Angriff auf die wunden Punkte

Deutschland hat seine Sanktionsdrohungen gegen Liechtenstein, Österreich und die Schweiz präzisiert: Im Streit ums Bankgeheimnis gerät damit neben den Banken auch die Industrie der ganzen Region ins Schussfeld.

Von Wolfgang Frey

Vaduz/Berlin. – Erst kürzlich hat Deutschlands Finanzminister Peer Steinbrück Ländern, die in Steuerfragen nicht im deutschen Sinne kooperieren und nicht schon im Verdachtsfall Kontendaten herausgeben, mit der «Peitsche» gedroht. Nun packt er sie aus. Im Visier hat er die ohnehin schon gebeutelten Finanzdienstleister und die unter der weltweiten Rezession leidenden Industriebetriebe.

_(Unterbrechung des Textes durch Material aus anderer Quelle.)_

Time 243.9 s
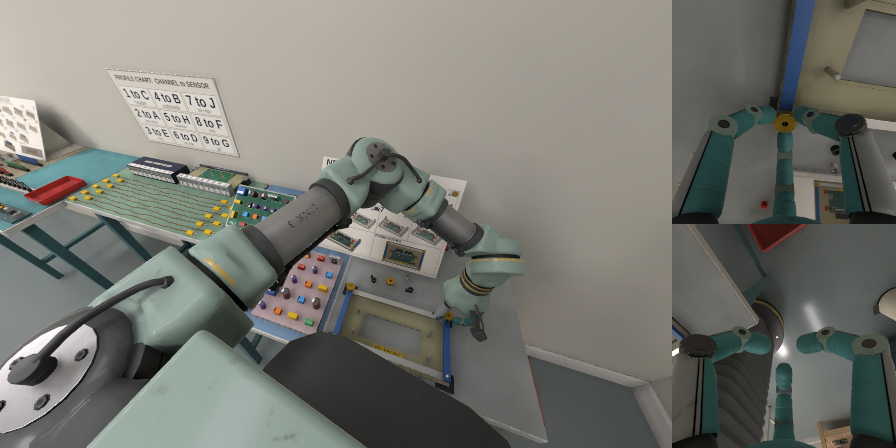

Razzien ohne konkreten Verdacht
Nach dem von Steinbrück vorgelegten Entwurf für ein «Steuerhinterziehungsbekämpfungsgesetz» müssten vermögende Deutsche mit einem Konto bei einer Bank aus diesen Ländern im Extremfall künftig auch ohne konkreten Verdacht Razzien der Steuerfahndung fürchten. Deutschen Firmen droht die nachträgliche Aberkennung steuerrelevanter Betriebsausgaben für Importe aus diesen Ländern. Damit trifft er Liechtenstein an zwei wunden Punkten: Die Banken im Land setzen vor allem auf vermögende Privatkundschaft – gerade auch in Deutschland -, und für die Industrie ist Deutschland der wichtigste Handelspartner.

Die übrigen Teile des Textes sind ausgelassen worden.